I havent played with Cloth component for long so I might be wrong, but maybe it somehow mess up the mesh normals, and since outline shader rely on these normals to extrude the face they extruded to wrong direction…
Maybe you can try using Image-Effect/Post-Proccessing toon shader… But seeing your screen shot, it might be not a best solution(or not a solution at all)…
Or maybe you can just scrap the cloth component and use physics joints & rigidbodies. I usually stay with those since mostly cloth give some erratic result…
That’s actually what started me down this path. I’ve already found and altered that shader, but really, the fault seems to be elsewhere and not with the shader itself. It has been an extremely valuable learning experience though!
I thought about using one of the screen-space edge detection effects, but I don’t know that it would be possible to apply it to a single object within the scene. I definitely agree with the cloth–it has given us a lot of headaches although I guess I assumed that internally the cloth was using joints and rigidbodies behind the scenes?
No, screen space effects apply to everything in the scene. There may be ways to mask it, but it sounds like a tremendous headache to mask for an animated character that may at times be partly obscured by other objects that are closer to the camera.
I don’t know if this would work, but have you considered applying a second material to your character? If you are using just one material for the character (using the standard shader), then you could try adding a second material that is just outlining for the full body. Probably the outliner would go first, and the standard shader would go second, writing over it (except for the outline part, I assume).

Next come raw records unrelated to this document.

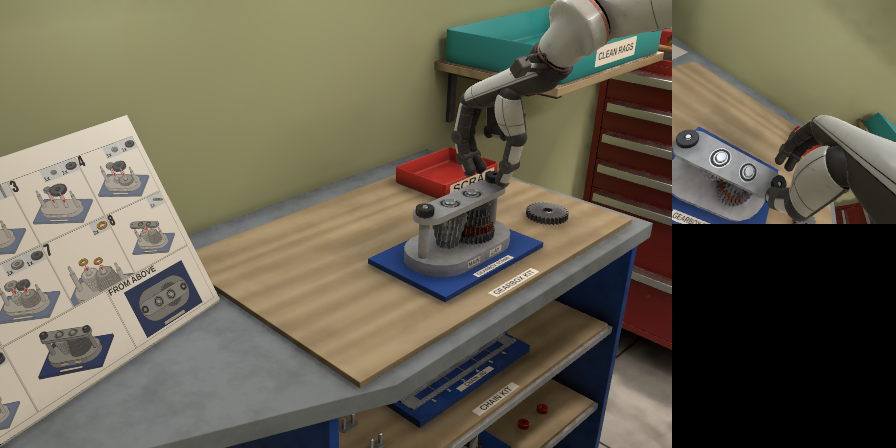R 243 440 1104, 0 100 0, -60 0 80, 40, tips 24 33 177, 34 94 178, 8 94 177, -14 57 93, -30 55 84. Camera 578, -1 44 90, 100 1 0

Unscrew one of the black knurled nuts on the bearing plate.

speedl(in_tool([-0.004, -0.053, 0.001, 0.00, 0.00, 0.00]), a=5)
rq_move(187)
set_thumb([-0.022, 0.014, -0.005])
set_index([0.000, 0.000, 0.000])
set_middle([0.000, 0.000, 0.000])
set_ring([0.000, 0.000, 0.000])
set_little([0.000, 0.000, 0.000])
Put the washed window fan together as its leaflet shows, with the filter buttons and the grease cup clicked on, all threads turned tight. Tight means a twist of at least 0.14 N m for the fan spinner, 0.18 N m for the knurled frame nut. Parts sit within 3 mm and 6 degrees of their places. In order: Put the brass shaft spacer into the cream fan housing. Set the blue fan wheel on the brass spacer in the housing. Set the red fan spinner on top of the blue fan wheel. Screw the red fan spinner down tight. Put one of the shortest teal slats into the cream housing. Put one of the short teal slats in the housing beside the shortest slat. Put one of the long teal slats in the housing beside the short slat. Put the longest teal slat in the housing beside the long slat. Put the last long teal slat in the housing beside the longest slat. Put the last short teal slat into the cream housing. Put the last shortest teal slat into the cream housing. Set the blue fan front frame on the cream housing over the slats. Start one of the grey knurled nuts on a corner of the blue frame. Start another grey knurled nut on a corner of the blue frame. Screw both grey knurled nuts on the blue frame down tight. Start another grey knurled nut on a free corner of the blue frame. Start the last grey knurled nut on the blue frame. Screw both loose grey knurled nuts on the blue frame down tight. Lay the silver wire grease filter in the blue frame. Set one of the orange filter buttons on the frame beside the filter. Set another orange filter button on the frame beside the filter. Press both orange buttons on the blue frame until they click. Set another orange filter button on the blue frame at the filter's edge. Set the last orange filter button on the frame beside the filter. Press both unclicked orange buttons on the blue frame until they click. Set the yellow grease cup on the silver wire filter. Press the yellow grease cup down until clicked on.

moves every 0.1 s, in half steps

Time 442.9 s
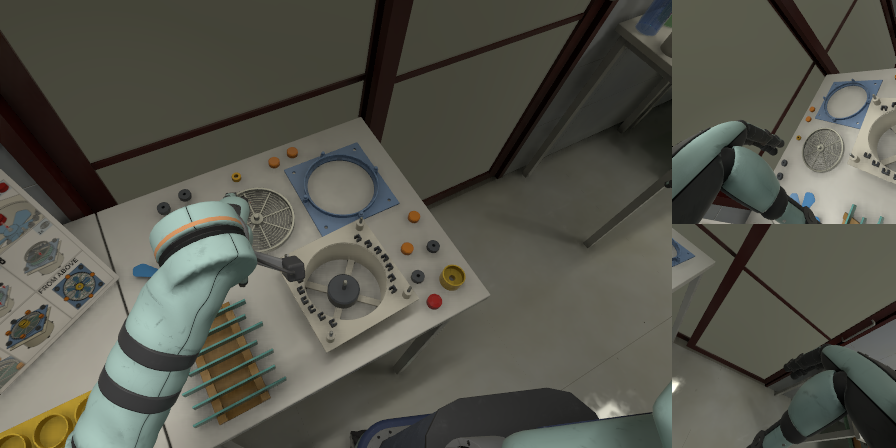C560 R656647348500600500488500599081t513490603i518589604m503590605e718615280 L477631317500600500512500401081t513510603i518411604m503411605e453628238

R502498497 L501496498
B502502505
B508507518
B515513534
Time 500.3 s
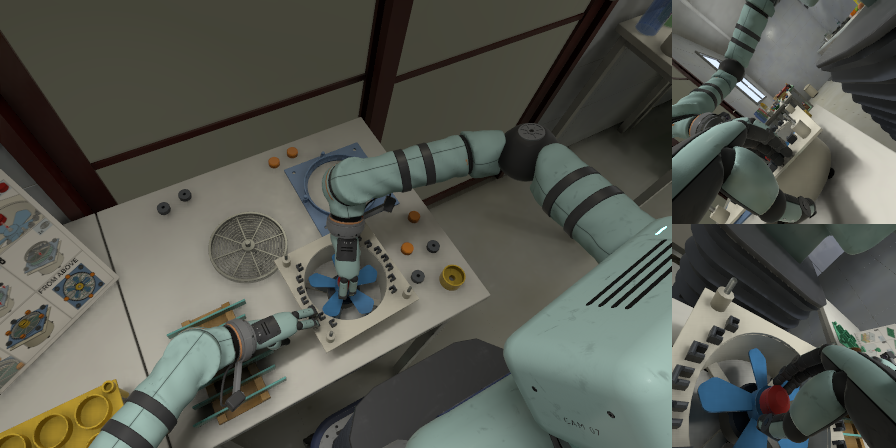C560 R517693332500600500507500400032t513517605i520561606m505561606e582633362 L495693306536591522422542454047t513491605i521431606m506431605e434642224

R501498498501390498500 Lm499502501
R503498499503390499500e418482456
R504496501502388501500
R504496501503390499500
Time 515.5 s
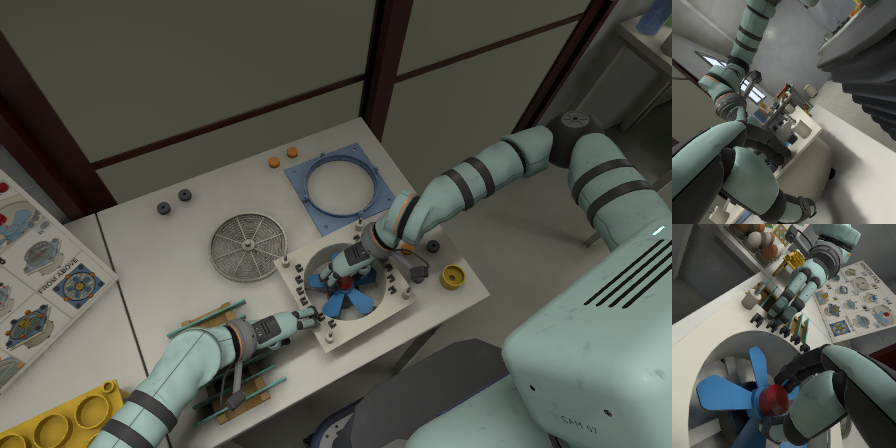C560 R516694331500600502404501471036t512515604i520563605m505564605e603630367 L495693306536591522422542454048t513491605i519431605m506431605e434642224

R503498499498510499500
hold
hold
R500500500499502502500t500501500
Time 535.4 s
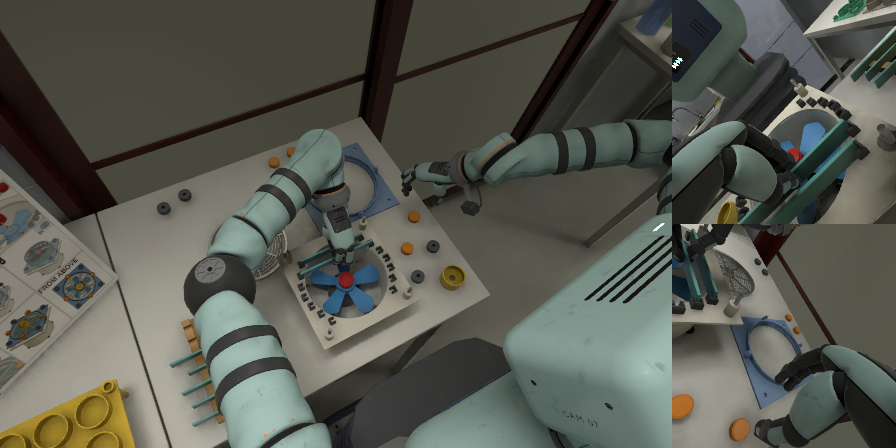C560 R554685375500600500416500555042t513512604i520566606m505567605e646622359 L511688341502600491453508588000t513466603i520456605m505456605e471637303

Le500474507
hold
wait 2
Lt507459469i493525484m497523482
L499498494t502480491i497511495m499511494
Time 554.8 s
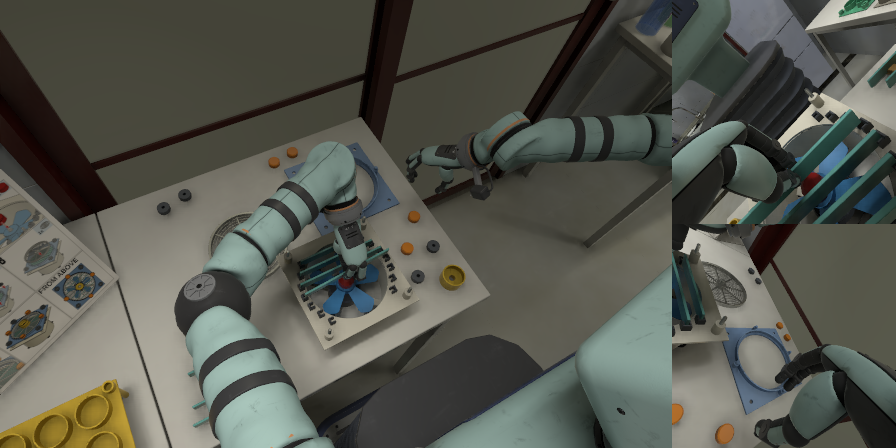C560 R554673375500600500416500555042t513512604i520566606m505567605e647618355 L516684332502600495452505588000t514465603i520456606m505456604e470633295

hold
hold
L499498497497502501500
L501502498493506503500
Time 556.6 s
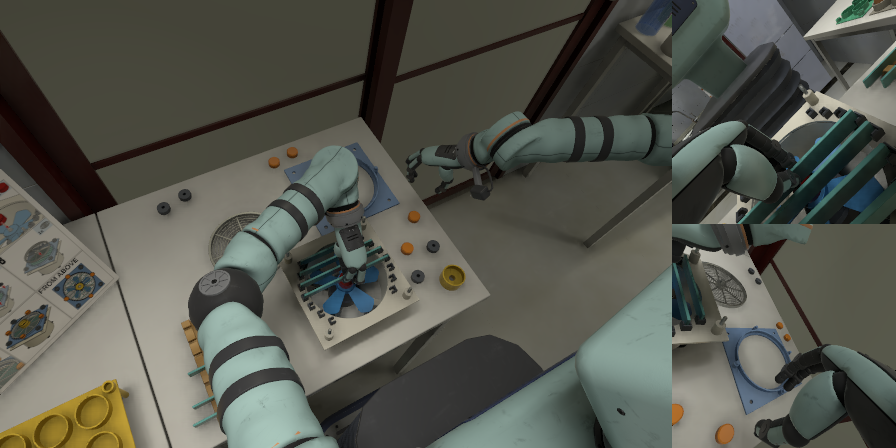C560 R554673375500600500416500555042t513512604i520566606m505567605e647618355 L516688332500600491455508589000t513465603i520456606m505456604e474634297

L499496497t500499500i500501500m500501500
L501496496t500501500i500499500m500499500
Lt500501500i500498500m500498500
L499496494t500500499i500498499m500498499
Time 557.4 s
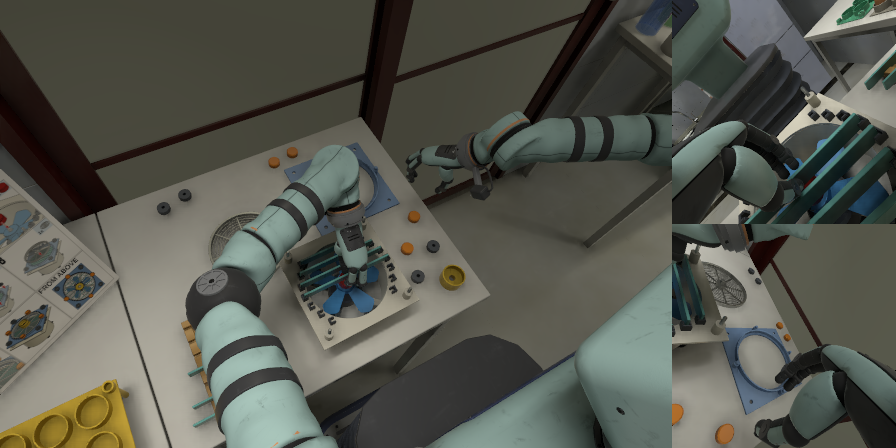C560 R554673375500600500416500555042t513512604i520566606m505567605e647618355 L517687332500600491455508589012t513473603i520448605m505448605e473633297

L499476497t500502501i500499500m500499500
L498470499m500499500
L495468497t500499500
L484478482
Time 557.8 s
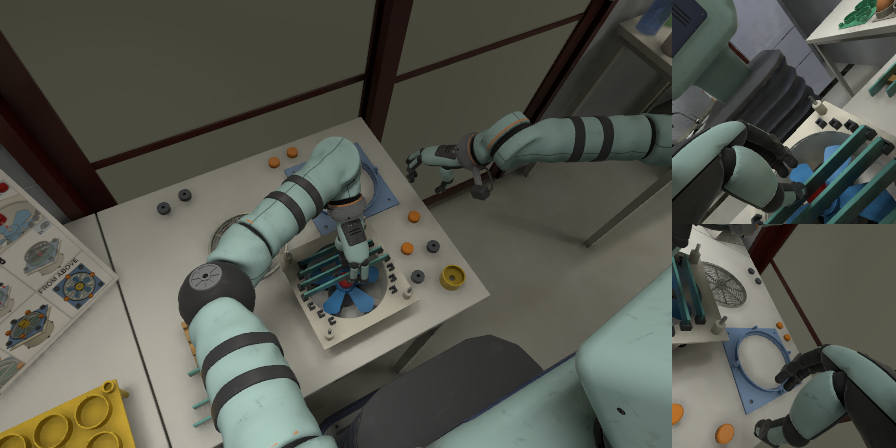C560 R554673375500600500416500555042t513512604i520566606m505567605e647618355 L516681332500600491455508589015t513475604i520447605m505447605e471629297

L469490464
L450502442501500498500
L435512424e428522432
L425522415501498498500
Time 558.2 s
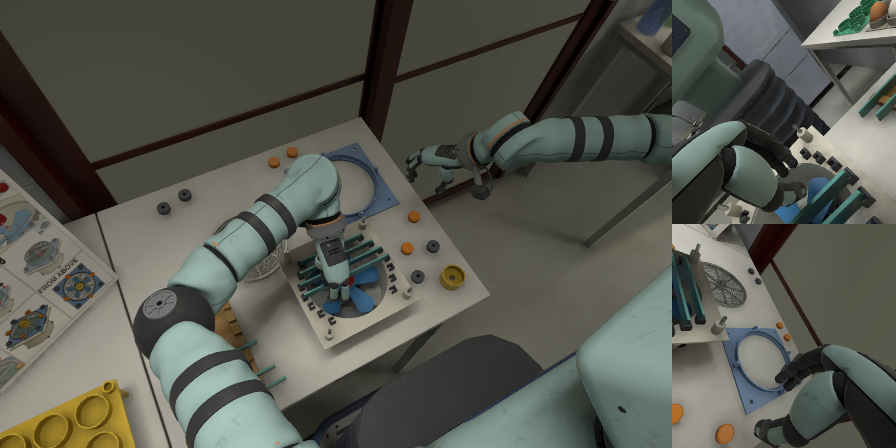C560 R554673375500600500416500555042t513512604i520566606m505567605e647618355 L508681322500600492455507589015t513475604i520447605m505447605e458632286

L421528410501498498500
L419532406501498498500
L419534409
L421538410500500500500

You could try it with one of the free shaders I mentioned above, or maybe write your own if you have that skill.
A predictable side effect of this method would be that if you ever try to make the character invisible using alpha on the standard shader, the outline will remain unless you also switch that off.
FWIW, I too was trying to solve this sort of situation for my own project, and I’ve not completed my investigation into all the options. My current solution is to use Shader Forge, which does offer outline (plus control over outline width and color) in addition to PBR shading, but I’m not sure I’ll stick with it. If you try adding a second outline material and it works, I’d be interested to hear about that.
Using two materials is actually how I was previously doing it. Using two materials wasn’t too bad, but I never quite got them to ‘overlay’ correctly, despite different material ordering options, rendering modes (transparent, fade, etc) What I ended up doing was ‘switching’ materials by setting the highlight shader to null (messy, but I didn’t know of any other way to ‘disable’ a shader) during normal operation and setting it when the highlighting was desired.
However, I’ve learned a lot since then, so the approach could be worth a revisit. The main issue we had is that some of our assets have a large number of submeshes, and thus, a large number of ‘multi-material’ renderers, which was hurting us performance-wise. We wanted to try to handle everything in multiple passes instead of multiple materials.
Previously we were using a UAS highlight shader, which actually had built-in options for diffuse/normal mapping. For our early prototypes this was fine, but only normal/diffuse mapping leaves a lot to be desired. Since that shader, internally, was a bloated mess, I figured it’d be better to try to move away from it and combine the standard shader with another highlighting solution. And yes, the problem was still present even with that particular shader.
It is strange to me that this hasn’t been encountered by anyone though. Worth opening a ticket? It seems like an error immediately that a shader that is set to cull front faces would show anything that ‘should’ be obscured by another face. Admittedly, both the cloth submesh and the other mesh are quite thin, so I don’t know if there is some sort of z-fighting going on? I’ve been messing with other stuff ATM but I hope to get back to it and figure it out once and for all.